Number 56: The Same Subject Continued in Relation to the Same Point

THE SAME SUBJECT CONTINUED
IN RELATION TO THE SAME POINT

[James Madison]

THE second charge against the House of Representatives is that it will be too small to possess a due knowledge of the interests of its constituents.
As this objection evidently proceeds from a comparison of the proposed number of representatives with the great extent of the United States, the number of their inhabitants, and the diversity of their interests, without taking into view at the same time the circumstances which will distinguish the Congress from other legislative bodies, the best answer that can be given to it will be a brief explanation of these peculiarities.
It is a sound and important principle that the representative ought to be acquainted with the interests and circumstance of his constituents.
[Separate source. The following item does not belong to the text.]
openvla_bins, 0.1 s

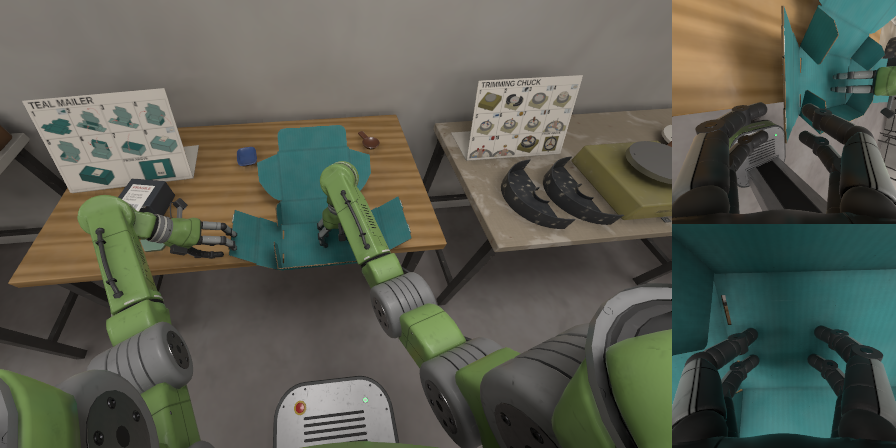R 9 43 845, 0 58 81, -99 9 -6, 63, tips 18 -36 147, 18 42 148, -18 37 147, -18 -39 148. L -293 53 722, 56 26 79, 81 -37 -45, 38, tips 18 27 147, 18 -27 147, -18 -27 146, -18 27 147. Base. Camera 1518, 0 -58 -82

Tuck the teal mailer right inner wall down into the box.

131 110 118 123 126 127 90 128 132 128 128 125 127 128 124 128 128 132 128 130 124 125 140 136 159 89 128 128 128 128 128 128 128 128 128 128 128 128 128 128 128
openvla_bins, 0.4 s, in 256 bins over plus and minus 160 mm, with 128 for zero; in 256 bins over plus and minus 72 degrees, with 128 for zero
But this principle can extend no further than to those circumstances and interests to which the authority and care of the representative relate. An ignorance of a variety of minute and particular objects which do not lie within the compass of legislation is consistent with every attribute necessary to a due performance of the legislative trust. In determining the extent of information required in the exercise of a particular authority, recourse then must be had to the objects within the purview of that authority.
What are to be the objects of federal legislation? Those which are of most importance, and which seem most to require local knowledge, are commerce, taxation, and the militia.
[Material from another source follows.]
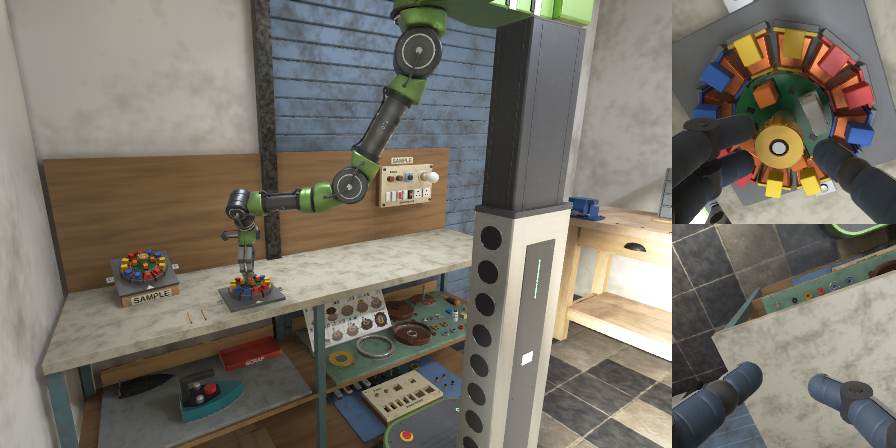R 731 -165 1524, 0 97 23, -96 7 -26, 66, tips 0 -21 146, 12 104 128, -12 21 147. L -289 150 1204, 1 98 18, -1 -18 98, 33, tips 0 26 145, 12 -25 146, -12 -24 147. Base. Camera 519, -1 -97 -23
A proper regulation of commerce requires much information, as has been elsewhere remarked; but as far as this information relates to the laws and local situation of each individual State, a very few representatives would be very sufficient vehicles of it to the federal councils.
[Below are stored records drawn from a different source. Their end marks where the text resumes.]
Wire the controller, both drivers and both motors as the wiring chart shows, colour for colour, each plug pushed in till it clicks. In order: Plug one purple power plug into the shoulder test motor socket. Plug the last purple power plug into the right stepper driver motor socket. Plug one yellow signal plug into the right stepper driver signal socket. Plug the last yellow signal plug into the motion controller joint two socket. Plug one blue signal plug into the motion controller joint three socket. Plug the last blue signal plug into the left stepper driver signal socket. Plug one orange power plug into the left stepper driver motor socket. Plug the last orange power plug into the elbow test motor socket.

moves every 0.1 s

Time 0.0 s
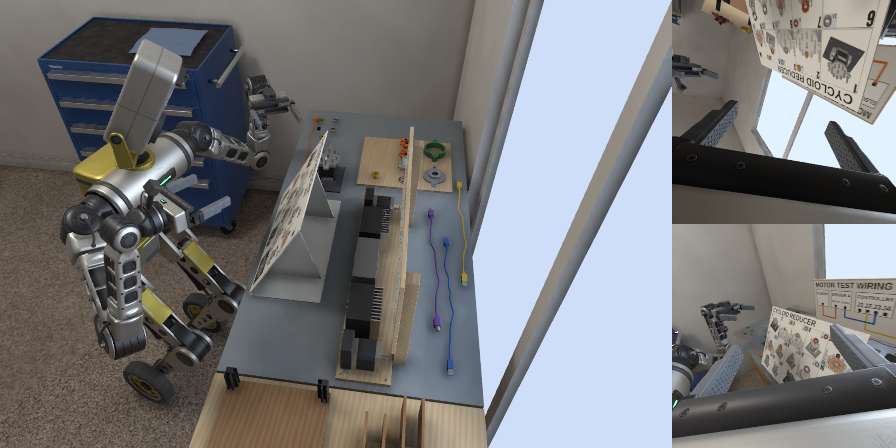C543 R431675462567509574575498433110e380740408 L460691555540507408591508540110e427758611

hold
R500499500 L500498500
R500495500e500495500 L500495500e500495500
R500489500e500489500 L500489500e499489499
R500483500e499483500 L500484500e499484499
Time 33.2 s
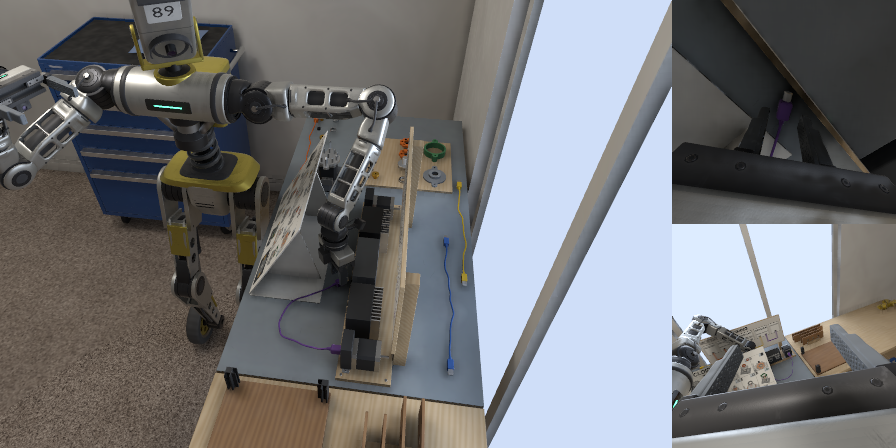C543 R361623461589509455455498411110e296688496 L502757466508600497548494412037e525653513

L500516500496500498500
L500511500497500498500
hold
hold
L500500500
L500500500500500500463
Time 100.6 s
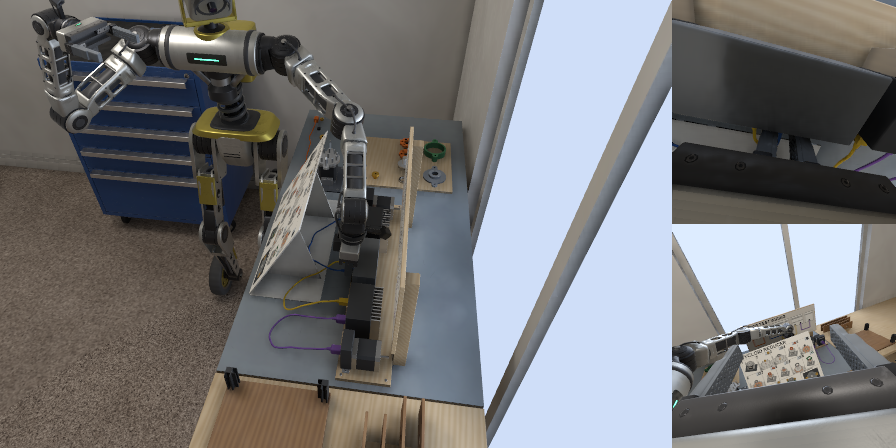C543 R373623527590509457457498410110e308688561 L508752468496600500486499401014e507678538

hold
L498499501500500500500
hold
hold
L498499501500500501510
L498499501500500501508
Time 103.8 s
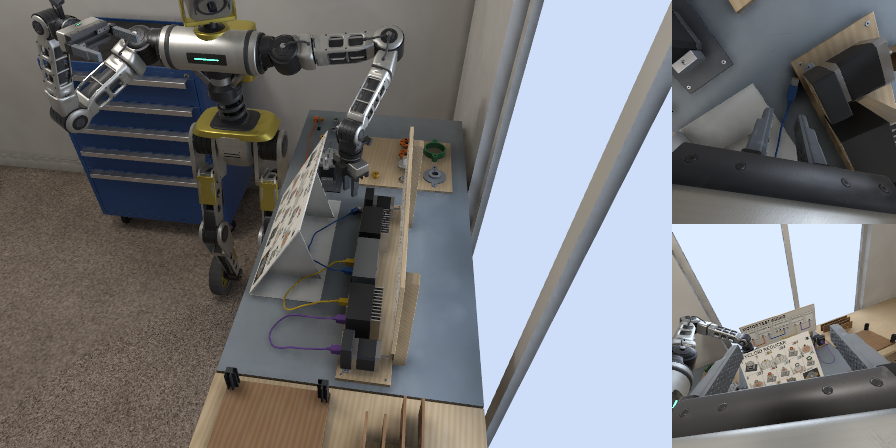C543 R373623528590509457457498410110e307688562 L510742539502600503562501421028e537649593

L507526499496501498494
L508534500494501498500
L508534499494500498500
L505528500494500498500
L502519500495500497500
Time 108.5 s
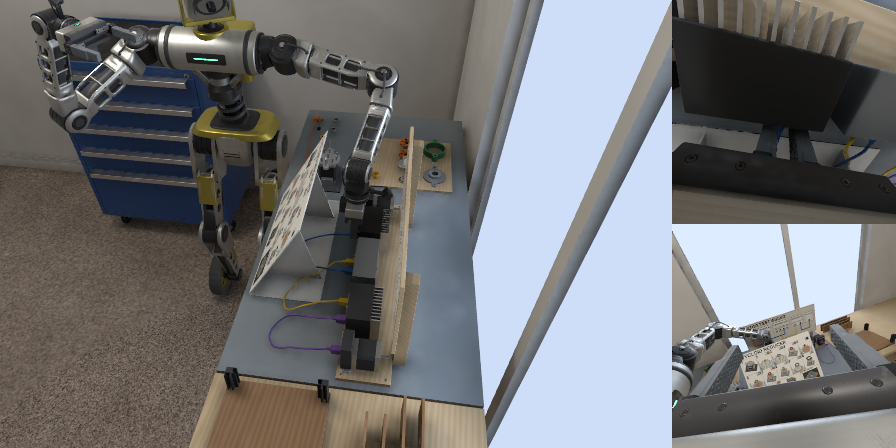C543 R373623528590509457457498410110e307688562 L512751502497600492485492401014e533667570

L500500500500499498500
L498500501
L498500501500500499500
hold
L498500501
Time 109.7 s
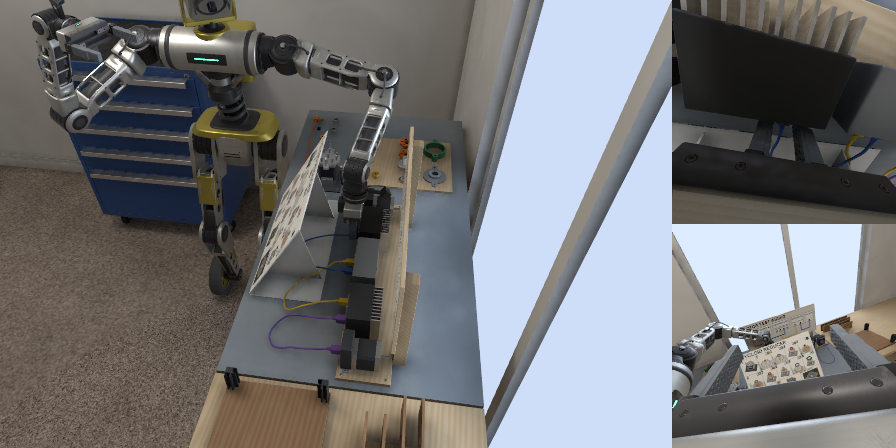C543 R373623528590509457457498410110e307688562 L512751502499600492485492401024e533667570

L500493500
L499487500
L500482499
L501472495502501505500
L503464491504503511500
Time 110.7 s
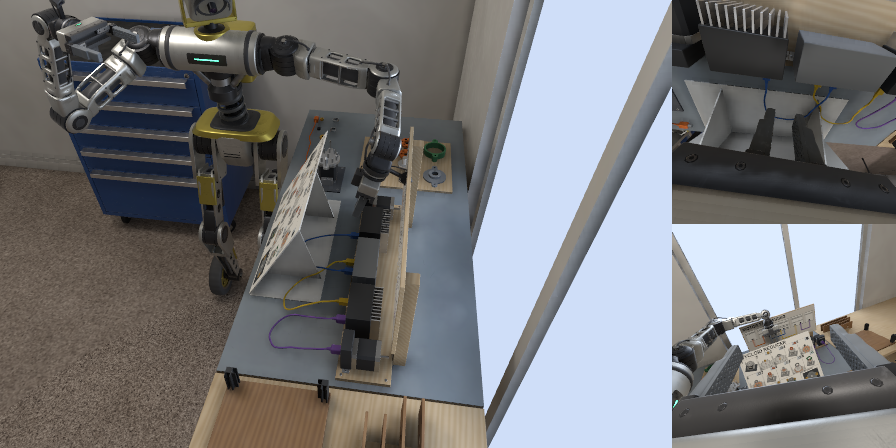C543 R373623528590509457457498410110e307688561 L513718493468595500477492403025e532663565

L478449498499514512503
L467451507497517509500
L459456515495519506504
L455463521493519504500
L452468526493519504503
Taxation will consist, in a great measure, of duties which will be involved in the regulation of commerce. So far the preceding remark is applicable to this object. As far as it may consist of internal collections, a more diffusive knowledge of the circumstances of the State may be necessary. But will not this also be possessed in sufficient degree by a very few intelligent men, diffusively elected within the State? Divide the largest State into ten or twelve districts and it will be found that there will be no peculiar local interests in either which will not be within the knowledge of the representative of the district. Besides this source of information, the laws of the State, framed by representatives from every part of it, will be almost of themselves a sufficient guide. In every State there have been made, and must continue to be made, regulations on this subject which will, in many cases, leave little more to be done by the federal legislature than to review the different laws and reduce them in one general act. A skilful individual in his closet, with all the local codes before him, might compile a law on some subjects of taxation for the whole Union, without any aid from oral information, and it may be expected that whenever internal taxes may be necessary, and particularly in cases requiring uniformity throughout the States, the more simple objects will be preferred. To be fully sensible of the facility which will be given to this branch of federal legislation by the assistance of the State codes, we need only suppose for a moment that this or any other State were divided into a number of parts, each having and exercising within itself a power of local legislation. Is it not evident that a degree of local information and preparatory labor would be found in the several volumes of their proceedings, which would very much shorten the labors of the general legislature, and render a much smaller number of members sufficient for it? The federal councils will derive great advantage from another circumstance. The representatives of each State will not only bring with them a considerable knowledge of its laws, and a local knowledge of their respective districts, but will probably in all cases have been members, and may even at the very time be members, of the State legislature, where all the local information and interests of the State are assembled, and from whence they may easily be conveyed by a very few hands into the legislature of the United States.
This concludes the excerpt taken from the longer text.